Sparse Calculations: [1.2000e+01] Writes and [2.8000e+01] Reads

Read/Writes for BR001b:

Sparse Calculations: [1.5000e+01] Writes and [3.0000e+01] Reads

The order of calculated cells is identical for both:

Figure 4.

Well, in this case complete agg is more efficient than focused agg, since it had to read only 30 blocks instead of 36. But we are not comparing apples to apples here, and the reason is this line in the log:

Calculator Cache With Multiple Bitmaps For: [Currency].

In our focused aggregation we notice this in the output:

Calculator Cache: [Disabled].

Why was calculator cache disabled for focused aggregation? Because by default it is enabled only when at least one full sparse dimension is calculated. To override that default we used SET CACHE ALL; statement. To have consistent results we either need to SET CACHE ALL for focused calculations, or SET CACHE OFF for native AGG. If we disable calc cache for native AGG we get the same

Sparse Calculations: [1.5000e+01] Writes and [3.6000e+01] Reads

In further examples we disable calculator cache for consistency.

Multiple Dimension in Rows: Focused Agg Efficiency

What happens if we put 2 dimensions in the rows?

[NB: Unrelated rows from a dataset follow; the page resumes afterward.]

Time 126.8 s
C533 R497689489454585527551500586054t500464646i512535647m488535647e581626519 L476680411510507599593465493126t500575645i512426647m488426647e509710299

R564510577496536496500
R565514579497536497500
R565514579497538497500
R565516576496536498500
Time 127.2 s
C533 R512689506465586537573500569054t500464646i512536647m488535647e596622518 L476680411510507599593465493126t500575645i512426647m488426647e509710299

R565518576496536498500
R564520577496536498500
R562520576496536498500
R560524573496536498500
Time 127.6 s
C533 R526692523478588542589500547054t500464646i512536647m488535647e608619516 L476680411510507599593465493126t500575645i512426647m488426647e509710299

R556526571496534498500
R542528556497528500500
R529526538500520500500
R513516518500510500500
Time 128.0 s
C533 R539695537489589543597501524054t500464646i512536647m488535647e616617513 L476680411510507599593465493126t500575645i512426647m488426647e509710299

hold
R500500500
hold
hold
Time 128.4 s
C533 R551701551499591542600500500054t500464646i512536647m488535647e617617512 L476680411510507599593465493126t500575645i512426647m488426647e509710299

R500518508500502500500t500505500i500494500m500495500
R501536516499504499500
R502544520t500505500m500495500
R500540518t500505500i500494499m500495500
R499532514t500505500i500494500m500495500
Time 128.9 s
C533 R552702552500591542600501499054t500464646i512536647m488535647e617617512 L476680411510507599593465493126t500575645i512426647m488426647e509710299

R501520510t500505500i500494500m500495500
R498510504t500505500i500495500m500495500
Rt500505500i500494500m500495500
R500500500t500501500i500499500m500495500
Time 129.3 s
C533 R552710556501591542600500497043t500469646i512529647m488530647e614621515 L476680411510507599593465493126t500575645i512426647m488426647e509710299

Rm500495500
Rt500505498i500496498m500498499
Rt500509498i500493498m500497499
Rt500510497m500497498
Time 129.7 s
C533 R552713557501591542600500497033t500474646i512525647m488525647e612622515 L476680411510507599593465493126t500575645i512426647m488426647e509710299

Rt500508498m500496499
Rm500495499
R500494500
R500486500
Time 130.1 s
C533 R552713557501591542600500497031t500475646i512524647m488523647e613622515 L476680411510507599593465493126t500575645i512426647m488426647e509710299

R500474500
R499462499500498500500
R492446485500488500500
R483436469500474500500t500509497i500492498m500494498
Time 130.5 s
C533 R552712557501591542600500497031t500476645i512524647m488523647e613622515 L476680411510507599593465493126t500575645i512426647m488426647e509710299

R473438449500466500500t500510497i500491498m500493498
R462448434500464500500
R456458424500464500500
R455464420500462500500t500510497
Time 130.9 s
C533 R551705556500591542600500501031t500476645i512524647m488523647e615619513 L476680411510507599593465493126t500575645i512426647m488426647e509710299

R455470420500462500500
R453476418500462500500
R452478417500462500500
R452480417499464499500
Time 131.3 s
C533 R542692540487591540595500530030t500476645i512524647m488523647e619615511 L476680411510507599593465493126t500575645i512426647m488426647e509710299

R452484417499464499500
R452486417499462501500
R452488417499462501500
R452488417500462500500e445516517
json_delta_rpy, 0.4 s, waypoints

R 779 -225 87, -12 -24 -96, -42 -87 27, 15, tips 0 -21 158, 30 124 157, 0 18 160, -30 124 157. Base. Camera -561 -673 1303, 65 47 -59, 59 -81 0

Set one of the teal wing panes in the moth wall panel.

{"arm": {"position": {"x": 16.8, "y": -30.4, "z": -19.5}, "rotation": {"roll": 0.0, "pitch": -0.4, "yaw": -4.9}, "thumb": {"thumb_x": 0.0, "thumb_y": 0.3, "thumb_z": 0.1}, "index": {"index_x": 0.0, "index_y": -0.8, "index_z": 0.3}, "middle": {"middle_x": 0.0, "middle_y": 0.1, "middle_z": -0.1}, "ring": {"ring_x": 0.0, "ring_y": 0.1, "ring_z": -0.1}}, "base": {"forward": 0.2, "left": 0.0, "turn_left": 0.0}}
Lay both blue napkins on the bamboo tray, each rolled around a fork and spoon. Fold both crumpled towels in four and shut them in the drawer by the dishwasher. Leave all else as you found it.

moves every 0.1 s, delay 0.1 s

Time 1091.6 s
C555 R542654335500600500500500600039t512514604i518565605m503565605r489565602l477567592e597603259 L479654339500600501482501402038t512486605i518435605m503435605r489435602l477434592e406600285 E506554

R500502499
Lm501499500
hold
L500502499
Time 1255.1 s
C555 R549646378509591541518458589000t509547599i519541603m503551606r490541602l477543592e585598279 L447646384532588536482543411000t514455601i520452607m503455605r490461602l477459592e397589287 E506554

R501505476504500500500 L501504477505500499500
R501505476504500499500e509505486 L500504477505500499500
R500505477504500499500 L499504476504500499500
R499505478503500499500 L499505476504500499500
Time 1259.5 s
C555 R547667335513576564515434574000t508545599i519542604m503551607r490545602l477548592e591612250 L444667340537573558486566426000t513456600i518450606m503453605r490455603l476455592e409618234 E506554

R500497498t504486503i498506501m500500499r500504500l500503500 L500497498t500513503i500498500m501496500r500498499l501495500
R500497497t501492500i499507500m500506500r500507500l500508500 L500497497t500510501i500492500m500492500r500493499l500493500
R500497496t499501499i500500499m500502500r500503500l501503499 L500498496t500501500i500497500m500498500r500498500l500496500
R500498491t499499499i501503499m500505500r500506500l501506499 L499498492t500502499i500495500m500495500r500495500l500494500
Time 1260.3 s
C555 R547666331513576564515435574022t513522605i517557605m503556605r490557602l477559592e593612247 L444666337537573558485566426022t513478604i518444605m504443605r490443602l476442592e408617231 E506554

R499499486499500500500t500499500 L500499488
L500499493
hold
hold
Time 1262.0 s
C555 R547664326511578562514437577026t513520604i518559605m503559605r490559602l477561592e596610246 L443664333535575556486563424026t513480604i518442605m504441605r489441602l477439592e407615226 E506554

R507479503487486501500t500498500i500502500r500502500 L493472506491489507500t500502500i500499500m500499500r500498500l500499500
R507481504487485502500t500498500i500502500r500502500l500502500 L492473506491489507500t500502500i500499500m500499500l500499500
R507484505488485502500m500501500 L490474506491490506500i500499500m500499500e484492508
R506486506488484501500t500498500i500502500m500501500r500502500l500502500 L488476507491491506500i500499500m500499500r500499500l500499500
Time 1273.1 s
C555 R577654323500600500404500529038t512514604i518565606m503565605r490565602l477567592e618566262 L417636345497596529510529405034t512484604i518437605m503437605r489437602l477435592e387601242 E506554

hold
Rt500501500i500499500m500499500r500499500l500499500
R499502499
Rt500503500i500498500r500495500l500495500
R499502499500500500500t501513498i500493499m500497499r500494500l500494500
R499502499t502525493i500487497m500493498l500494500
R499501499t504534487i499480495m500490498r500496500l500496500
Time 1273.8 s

Lets say we have 4 combinations of level 0 members in rows:

If only one combination gets updated, say Dim1_111->Dim2_112 we would still need to calculate only 15 cells. Although layout of the form has changed, nothing changed from calculation requirements perspective. Those are the same cells from the previous example.

But since our aggregation needs to take care of 2 dimensions brought into rows, our script is based on descendant and ancestors of Dim1_11 and Dim2_11. This is how it looks like:

/*---Script BR002---*/

FIX(@RELATIVE("DIM2_11",0))

@IDESCENDANTS("DIM1_11");

@ANCESTORS("DIM1_11");

ENDFIX

FIX(@IDESCENDANTS("DIM1_11"), @ANCESTORS("DIM1_11"))

@IDESCENDANTS("DIM2_11");

@ANCESTORS("DIM2_11");

ENDFIX

And this is the output:

Output from Script BR002

Calculating [ Dim1(Dim1_111,Dim1_112,Dim1_11,Dim1_1,Dim1)] with fixed members [Dim2(Dim2_111, Dim2_112)].

Executing Block - [Dim1_11], [Dim2_111], [Working], [BUDGET], [FY14].

Executing Block - [Dim1_1], [Dim2_111], [Working], [BUDGET], [FY14].

Executing Block - [Dim1], [Dim2_111], [Working], [BUDGET], [FY14].

Executing Block - [Dim1_11], [Dim2_112], [Working], [BUDGET], [FY14].

Executing Block - [Dim1_1], [Dim2_112], [Working], [BUDGET], [FY14].

Executing Block - [Dim1], [Dim2_112], [Working], [BUDGET], [FY14].

Sparse Calculations: [6.0000e+00] Writes and [1.6000e+01] Reads

Calculating [ Dim2(Dim2_111,Dim2_112,Dim2_11,Dim2_1,Dim2)] with fixed members [Dim1(Dim1_111, Dim1_112, Dim1_11, Dim1_1, Dim1)].